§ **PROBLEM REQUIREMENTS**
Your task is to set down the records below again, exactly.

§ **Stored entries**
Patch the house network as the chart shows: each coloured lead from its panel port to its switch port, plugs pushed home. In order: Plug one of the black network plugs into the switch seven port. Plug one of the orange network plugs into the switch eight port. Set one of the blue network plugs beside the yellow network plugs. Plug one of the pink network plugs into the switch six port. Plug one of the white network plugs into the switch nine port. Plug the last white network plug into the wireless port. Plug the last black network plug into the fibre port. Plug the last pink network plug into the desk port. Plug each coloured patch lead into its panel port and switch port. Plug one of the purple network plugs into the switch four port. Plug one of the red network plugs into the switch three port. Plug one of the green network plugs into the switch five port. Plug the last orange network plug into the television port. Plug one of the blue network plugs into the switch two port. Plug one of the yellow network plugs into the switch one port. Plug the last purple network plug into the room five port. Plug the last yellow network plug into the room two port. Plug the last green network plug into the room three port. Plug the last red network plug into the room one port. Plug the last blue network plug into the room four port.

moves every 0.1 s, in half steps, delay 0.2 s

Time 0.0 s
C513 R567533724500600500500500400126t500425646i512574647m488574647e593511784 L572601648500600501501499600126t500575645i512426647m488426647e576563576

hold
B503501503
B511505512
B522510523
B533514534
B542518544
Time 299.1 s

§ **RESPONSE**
Patch the house network as the chart shows: each coloured lead from its panel port to its switch port, plugs pushed home. In order: Plug one of the black network plugs into the switch seven port. Plug one of the orange network plugs into the switch eight port. Set one of the blue network plugs beside the yellow network plugs. Plug one of the pink network plugs into the switch six port. Plug one of the white network plugs into the switch nine port. Plug the last white network plug into the wireless port. Plug the last black network plug into the fibre port. Plug the last pink network plug into the desk port. Plug each coloured patch lead into its panel port and switch port. Plug one of the purple network plugs into the switch four port. Plug one of the red network plugs into the switch three port. Plug one of the green network plugs into the switch five port. Plug the last orange network plug into the television port. Plug one of the blue network plugs into the switch two port. Plug one of the yellow network plugs into the switch one port. Plug the last purple network plug into the room five port. Plug the last yellow network plug into the room two port. Plug the last green network plug into the room three port. Plug the last red network plug into the room one port. Plug the last blue network plug into the room four port.

moves every 0.1 s, in half steps, delay 0.2 s

Time 0.0 s
C513 R567533724500600500500500400126t500425646i512574647m488574647e593511784 L572601648500600501501499600126t500575645i512426647m488426647e576563576

hold
B503501503
B511505512
B522510523
B533514534
B542518544
Time 299.1 s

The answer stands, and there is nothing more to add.